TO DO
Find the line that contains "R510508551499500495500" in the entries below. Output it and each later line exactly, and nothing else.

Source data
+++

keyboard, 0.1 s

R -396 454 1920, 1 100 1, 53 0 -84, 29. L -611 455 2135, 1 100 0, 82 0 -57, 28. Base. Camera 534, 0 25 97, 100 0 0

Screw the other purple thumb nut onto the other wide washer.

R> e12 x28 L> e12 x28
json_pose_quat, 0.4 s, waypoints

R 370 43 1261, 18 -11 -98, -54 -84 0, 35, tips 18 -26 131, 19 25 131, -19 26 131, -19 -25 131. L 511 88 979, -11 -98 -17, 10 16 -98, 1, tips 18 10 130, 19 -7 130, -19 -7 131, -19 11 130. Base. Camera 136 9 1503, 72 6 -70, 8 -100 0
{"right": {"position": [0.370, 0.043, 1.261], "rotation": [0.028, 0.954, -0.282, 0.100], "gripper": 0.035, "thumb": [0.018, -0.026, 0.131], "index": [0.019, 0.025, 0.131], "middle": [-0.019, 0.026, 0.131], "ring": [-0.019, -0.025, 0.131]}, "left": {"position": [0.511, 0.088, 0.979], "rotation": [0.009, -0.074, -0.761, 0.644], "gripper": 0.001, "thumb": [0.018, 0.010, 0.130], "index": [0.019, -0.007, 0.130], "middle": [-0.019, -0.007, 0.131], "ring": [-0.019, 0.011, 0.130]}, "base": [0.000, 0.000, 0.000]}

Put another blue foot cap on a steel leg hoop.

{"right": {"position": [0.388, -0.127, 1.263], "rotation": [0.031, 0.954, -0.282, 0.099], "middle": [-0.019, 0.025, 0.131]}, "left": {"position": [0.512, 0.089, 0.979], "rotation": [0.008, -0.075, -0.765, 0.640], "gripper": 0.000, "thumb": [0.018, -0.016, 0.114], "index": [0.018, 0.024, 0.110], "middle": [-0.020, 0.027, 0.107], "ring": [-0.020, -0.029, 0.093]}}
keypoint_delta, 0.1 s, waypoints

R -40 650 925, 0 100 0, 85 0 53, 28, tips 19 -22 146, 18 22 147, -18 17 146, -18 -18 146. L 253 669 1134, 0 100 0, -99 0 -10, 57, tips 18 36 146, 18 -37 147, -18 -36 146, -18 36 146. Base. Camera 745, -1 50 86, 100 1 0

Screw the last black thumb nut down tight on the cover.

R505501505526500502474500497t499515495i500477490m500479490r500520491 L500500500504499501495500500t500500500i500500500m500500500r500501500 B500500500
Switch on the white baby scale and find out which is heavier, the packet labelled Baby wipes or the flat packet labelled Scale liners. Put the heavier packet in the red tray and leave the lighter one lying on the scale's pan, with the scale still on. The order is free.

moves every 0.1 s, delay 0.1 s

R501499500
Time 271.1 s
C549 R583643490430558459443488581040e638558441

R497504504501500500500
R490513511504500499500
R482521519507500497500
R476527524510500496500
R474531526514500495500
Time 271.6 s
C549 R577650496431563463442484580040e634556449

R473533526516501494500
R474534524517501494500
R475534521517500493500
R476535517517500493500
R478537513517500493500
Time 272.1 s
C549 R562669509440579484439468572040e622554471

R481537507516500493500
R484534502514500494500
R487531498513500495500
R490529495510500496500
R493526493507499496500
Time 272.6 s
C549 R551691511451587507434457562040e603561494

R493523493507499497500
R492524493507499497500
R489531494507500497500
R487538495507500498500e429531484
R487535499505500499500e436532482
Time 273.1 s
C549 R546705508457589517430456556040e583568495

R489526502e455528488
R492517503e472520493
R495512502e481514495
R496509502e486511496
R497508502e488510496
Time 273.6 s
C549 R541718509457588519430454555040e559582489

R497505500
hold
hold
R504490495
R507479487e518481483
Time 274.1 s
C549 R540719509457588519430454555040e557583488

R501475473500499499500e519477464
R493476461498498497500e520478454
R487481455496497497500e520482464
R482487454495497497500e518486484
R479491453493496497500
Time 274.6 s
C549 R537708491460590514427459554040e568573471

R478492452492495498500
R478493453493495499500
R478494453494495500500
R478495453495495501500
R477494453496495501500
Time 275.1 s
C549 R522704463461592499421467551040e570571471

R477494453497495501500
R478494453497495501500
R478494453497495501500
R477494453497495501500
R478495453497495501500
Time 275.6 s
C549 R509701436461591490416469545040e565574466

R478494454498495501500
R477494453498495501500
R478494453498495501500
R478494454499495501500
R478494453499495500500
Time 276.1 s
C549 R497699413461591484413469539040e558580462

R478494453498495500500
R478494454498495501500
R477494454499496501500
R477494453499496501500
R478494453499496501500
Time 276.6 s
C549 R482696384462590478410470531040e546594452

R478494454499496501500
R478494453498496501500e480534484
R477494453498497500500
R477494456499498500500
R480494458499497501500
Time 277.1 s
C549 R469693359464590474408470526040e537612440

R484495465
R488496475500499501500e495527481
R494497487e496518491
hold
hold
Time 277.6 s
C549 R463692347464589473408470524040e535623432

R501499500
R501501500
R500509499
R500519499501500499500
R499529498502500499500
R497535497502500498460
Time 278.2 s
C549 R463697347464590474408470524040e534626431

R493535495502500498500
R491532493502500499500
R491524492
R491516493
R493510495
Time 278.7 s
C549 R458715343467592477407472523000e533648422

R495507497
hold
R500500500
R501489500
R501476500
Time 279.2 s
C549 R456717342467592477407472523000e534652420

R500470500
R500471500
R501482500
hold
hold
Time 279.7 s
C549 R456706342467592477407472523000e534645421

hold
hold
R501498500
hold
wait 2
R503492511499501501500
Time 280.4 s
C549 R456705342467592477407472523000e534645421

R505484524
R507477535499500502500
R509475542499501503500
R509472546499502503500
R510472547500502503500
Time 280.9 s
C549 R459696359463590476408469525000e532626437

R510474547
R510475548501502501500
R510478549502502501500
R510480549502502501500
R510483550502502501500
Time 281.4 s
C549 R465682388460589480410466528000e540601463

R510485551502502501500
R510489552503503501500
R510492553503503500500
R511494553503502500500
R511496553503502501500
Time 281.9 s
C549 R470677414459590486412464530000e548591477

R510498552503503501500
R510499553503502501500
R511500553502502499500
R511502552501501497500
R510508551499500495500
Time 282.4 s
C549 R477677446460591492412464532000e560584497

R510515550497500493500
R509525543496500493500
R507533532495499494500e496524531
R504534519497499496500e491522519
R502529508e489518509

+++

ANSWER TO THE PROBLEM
R510508551499500495500
Time 282.4 s
C549 R477677446460591492412464532000e560584497

R510515550497500493500
R509525543496500493500
R507533532495499494500e496524531
R504534519497499496500e491522519
R502529508e489518509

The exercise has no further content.